Why WordPress Is Still the Best Platform for Making Money Online Today
For me, it’s all about having the freedom to control my website settings and create my own way to monetize and make money online.
I wasn’t crystal clear about what I wanted at the start, but over time, I figured out that if I want to sell a product or service, it has to be as seamless as possible, and I never want to be the bottleneck.
Unlike other apps and platforms, there are enough WordPress themes and plugins out there for you to put together to make money using display ads, sponsored posts, and affiliate programs to earn a commission.
With WordPress, I can decide with a lot of flexibility where I want to place my content, what I want my blog to include, and the payment process I want.
You are only limited by your motivation to learn how to build your blog into a 6-figure and beyond. The sky’s the limit!
How I Built a 6-Figure Income with My WordPress Blog: My Top 5 Monetization Methods
From a high-level, you can use your blog in the following ways:
- Start a blog and make money from it
- Create services and products, then use your blog to drive sales
- Do both
I’m now doing both. Of all related WordPress blog income, my major ones come from selling my services through membership or subscription, display ads and digital products. Here are the top 5 methods you can leverage:
Method 1: Affiliate Marketing
Affiliate marketing is such that you promote something and if someone buys from you, you can earn a commission on sales.
The best thing about doing this online is that you don’t have to physically do the sales activity. Just write about something related to the product you are promoting that’s helpful and hyperlink it to your affiliate link.
Anyone who clicks on that link and eventually buys through that link leads to you making money.
The amount of money you can make depends on the individual brand of product you are promoting.
For example, I’ve been talking a lot about Envato’s fonts and templates because they are created with deeper design thinking than others. I receive 30% of every sale from purchases that come from my link shares.
Don’t think of this as being fake or cheating. I’m doing this to help a creator get unstuck with the products I’m selling. Those who buy from me don’t have to pay extra for my commissions. That comes from the product’s owner.
What makes affiliate marketing especially powerful on WordPress is that your content works for you long after you’ve published it.
A blog post you wrote six months ago can still be sending clicks and generating commissions today. A post from two years ago can suddenly take off because it ranks on Google or gets picked up on Pinterest.

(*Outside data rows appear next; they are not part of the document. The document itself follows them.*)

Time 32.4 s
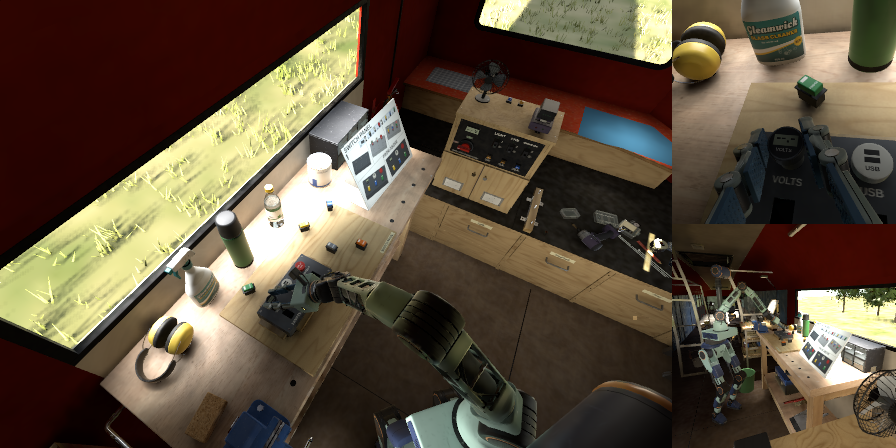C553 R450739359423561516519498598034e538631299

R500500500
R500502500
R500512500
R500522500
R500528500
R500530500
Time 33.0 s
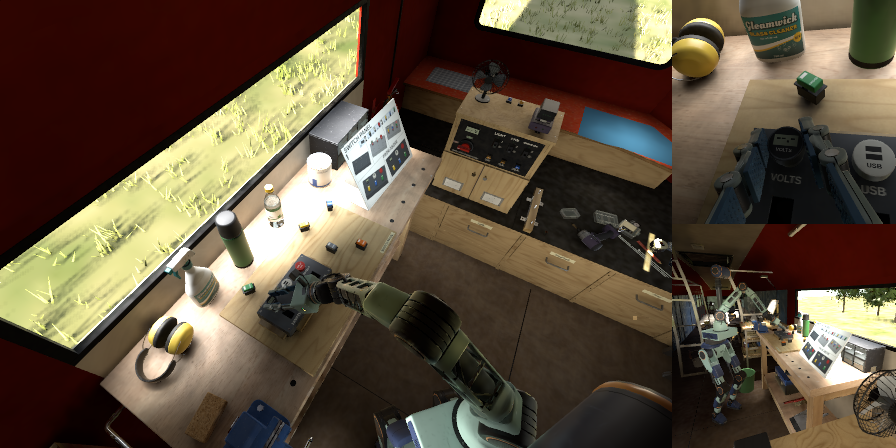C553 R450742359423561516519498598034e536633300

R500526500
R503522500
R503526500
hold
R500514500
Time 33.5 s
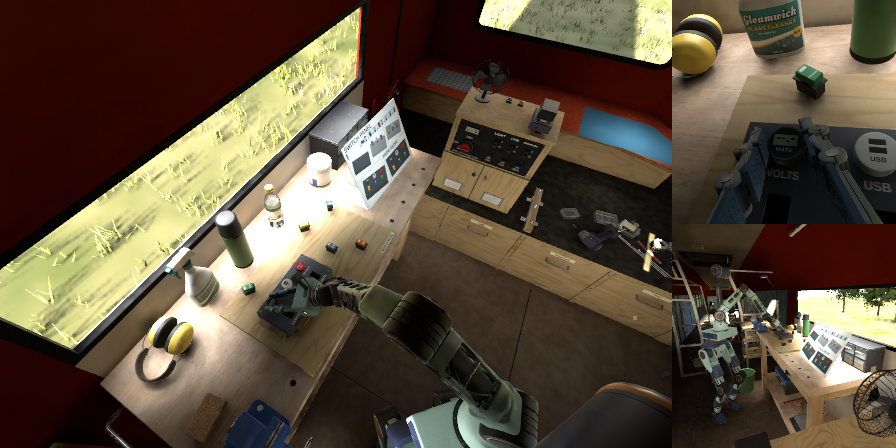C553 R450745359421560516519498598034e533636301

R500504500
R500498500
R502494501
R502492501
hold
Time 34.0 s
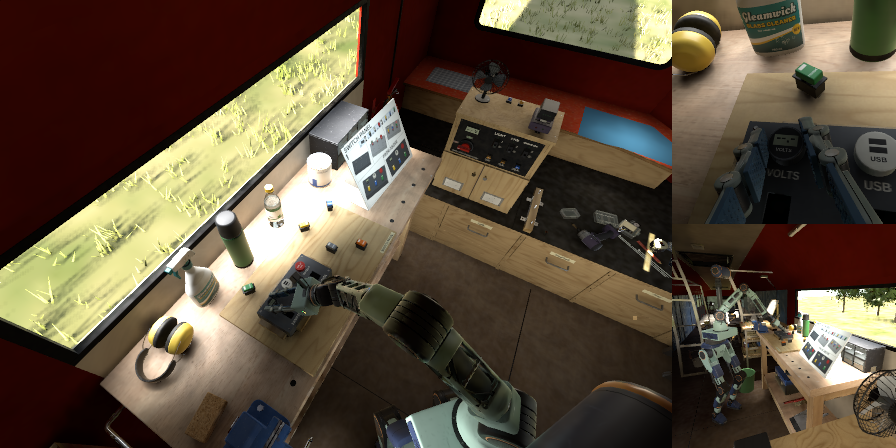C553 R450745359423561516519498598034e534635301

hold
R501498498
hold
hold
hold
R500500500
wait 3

You don’t need to hunt people down or follow up with them to sell them anything. What you have to do is build the affiliate system, and the system does the work for you.

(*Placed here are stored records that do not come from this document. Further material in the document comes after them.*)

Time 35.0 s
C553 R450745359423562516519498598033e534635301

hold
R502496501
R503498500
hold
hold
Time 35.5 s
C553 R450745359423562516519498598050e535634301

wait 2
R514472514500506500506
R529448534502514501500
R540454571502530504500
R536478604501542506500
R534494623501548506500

Method 2: Display Advertising
This is my current most passive income yet. Display advertising refers to using an advertising network to display ads on your website. It’s what you see here on my site, Funnel Graphic.
You get paid based on visitors who land on your site and click on the ads. The actual revenue you get from this is based on several factors. A simpler way to understand this is that with more traffic or visitors going to your blog, you have a higher chance of earning more.

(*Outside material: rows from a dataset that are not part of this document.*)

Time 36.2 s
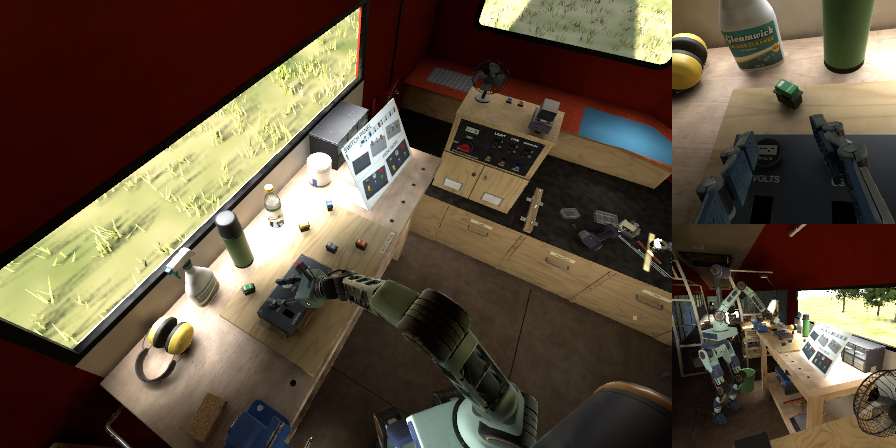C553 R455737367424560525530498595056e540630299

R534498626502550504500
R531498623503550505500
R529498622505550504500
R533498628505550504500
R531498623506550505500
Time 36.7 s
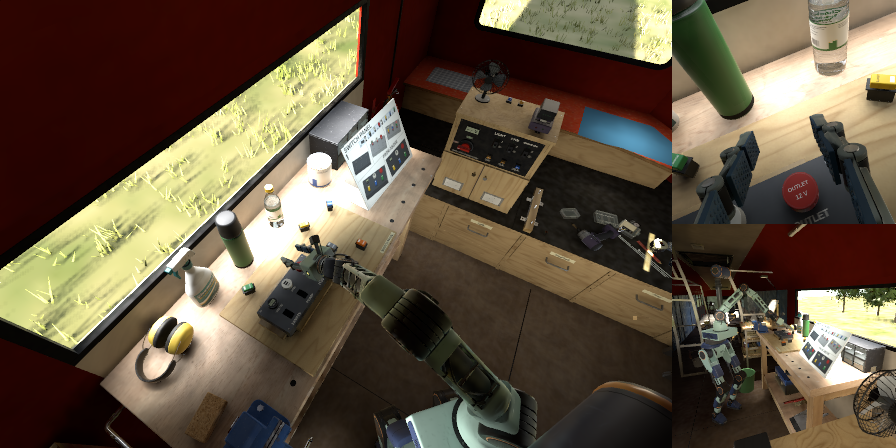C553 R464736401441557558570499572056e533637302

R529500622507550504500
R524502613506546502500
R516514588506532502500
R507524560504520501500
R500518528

Examples of display advertising networks are Google AdSense, Mediavine, and Raptive. There are many more, but these are the more popular ones among bloggers.
Different networks have their own criteria for accepting blogs to work with. This also means nobody can just submit their blogs and immediately make 100% of their money from display ads. You will have to adhere to their various individual submission processes.
My first try was with Google AdSense more than ten years ago, and it was easier to get accepted back then. My second try was with Mediavine in November 2023, and I got rejected for not having enough visitors from higher-income countries.
In March 2024, Mediavine launched a separate advertising network that offers a lower acceptance rate (traffic sessions of 1000 or more). I applied and got in to that sometime in September 2024.
That was when I finally monetized this blog for the first time. Then, in 2025, my traffic sessions exceeded 50,000, so I signed up for the main Mediavine network and got in.
The change was to allow more premium advertisements to be displayed than on Mediavine Journey, which I hope will lead to higher income for the same number of visitors.
Once you are in a network, there usually isn’t much you need to do unless you want to configure how many advertisements appear in different parts of your website.
For me, I’m just adding and updating my content to provide as much help as I can anytime I want, and let the income flow in.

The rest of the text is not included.